North Carolina just wrote federal preemption into its own statute book. Buried in Senate Bill 257, the budget Gov. Josh Stein signed July 7 as Session Law 2026-41, is language declaring that any prediction market platform registered with the CFTC can operate lawfully in the state, full stop, because the Commodity Exchange Act gives the agency “exclusive federal regulatory authority” over event contracts.
The tax tells you where the state actually stands. Kalshi and Polymarket get hit with a 6% levy on net trading fees from North Carolina residents, no licensing or registration attached. Sportsbooks just got their tax raised from 18% to 23% in the same bill. That’s not a rounding error, it’s a legal position: prediction markets aren’t gambling, sportsbooks are.
I’ve read enough state gaming statutes to know when one is drawing a line on purpose. North Carolina is betting the CEA’s derivatives framework survives contact with the Supreme Court, and structuring its tax code now so it doesn’t have to unwind a licensing regime later.
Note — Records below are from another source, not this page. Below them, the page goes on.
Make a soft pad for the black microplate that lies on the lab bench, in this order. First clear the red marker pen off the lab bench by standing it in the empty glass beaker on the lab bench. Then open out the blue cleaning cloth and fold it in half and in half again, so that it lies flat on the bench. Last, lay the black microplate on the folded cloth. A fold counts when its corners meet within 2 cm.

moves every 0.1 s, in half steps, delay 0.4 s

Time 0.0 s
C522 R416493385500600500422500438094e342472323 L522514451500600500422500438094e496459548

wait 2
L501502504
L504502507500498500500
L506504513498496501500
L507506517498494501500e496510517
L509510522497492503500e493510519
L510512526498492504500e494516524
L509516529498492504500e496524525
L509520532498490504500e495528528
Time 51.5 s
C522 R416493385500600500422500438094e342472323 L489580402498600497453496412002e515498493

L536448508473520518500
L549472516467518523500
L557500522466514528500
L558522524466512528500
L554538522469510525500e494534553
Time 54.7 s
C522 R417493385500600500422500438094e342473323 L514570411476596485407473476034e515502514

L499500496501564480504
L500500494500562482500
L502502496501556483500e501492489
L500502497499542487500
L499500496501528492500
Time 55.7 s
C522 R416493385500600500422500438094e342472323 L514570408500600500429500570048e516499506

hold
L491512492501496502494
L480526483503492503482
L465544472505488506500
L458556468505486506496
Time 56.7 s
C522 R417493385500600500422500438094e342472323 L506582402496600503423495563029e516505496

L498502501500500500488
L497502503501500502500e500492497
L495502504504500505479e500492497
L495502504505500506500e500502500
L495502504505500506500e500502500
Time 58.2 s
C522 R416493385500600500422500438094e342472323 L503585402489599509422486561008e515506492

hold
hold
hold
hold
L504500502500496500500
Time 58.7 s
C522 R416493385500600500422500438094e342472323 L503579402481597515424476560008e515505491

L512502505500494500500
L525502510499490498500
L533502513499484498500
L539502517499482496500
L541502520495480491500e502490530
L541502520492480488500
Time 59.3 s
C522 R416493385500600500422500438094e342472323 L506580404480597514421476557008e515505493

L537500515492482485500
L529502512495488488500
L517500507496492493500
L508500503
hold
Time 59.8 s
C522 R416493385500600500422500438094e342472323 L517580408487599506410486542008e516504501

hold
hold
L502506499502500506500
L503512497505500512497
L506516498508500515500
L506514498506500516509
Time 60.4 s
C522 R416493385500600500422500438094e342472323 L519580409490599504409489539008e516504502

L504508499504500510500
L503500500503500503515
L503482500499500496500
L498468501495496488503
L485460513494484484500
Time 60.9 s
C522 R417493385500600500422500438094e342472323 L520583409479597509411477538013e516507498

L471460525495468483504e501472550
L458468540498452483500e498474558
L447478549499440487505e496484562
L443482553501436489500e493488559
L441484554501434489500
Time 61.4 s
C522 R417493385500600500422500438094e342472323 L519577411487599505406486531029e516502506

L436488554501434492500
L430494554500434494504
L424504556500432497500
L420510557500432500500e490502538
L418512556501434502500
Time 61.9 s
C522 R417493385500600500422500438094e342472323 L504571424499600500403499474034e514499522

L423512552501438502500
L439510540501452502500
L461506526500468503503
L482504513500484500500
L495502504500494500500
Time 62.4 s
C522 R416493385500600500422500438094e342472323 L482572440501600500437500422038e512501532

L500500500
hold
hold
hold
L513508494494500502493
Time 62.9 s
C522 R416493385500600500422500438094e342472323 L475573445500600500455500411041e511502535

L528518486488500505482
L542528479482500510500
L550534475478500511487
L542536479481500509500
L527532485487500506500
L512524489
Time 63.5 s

That bet looks shakier by the week. The same day Stein signed, Judge Analisa Torres denied Kalshi’s injunction bid against New York, ruling the CEA doesn’t preempt state gambling law. Kentucky’s 14.5% transaction tax drew a CFTC lawsuit. Courts have split across New Jersey, Tennessee, Maryland, Nevada and Arizona. Meanwhile the CFTC’s own proposed rule on enumerated activities admits gaming-adjacent contracts need a public-interest test, with the comment window still open.
One state can’t settle a circuit split. But North Carolina just handed every other legislature a template for choosing sides before the Supreme Court forces the issue.